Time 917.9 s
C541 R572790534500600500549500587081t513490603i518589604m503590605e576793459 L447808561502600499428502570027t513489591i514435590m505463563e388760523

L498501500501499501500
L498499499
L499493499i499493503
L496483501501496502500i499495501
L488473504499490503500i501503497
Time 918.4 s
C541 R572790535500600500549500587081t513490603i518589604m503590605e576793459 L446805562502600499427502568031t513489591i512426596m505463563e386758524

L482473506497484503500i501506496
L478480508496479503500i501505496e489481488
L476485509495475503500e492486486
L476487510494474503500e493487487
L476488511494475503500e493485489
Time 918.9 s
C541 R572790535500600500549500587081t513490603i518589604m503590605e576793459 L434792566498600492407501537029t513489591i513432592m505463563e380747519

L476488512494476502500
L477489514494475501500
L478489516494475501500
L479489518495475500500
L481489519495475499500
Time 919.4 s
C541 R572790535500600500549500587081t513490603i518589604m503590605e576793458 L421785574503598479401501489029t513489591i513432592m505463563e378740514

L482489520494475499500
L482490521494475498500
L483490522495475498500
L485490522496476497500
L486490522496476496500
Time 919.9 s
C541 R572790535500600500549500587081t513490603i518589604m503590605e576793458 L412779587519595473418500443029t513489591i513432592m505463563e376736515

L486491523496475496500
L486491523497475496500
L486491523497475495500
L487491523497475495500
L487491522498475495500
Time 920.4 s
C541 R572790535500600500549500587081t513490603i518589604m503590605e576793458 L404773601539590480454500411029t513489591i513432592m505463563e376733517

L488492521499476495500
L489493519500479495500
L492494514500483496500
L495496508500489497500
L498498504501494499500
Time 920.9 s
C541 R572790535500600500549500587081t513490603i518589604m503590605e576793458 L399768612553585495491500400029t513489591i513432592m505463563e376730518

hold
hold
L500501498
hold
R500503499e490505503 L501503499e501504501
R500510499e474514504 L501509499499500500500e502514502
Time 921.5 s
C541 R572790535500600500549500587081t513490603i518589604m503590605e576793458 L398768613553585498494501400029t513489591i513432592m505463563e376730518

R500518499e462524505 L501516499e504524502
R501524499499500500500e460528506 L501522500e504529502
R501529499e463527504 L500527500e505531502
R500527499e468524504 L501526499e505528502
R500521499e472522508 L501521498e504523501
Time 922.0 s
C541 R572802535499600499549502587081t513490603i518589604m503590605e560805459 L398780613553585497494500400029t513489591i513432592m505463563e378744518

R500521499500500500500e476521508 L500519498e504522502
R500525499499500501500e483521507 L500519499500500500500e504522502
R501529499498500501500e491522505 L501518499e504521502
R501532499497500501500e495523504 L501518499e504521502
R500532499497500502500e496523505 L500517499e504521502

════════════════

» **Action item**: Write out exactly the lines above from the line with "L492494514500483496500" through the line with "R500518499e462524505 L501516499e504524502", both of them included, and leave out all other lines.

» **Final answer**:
L492494514500483496500
L495496508500489497500
L498498504501494499500
Time 920.9 s
C541 R572790535500600500549500587081t513490603i518589604m503590605e576793458 L399768612553585495491500400029t513489591i513432592m505463563e376730518

hold
hold
L500501498
hold
R500503499e490505503 L501503499e501504501
R500510499e474514504 L501509499499500500500e502514502
Time 921.5 s
C541 R572790535500600500549500587081t513490603i518589604m503590605e576793458 L398768613553585498494501400029t513489591i513432592m505463563e376730518

R500518499e462524505 L501516499e504524502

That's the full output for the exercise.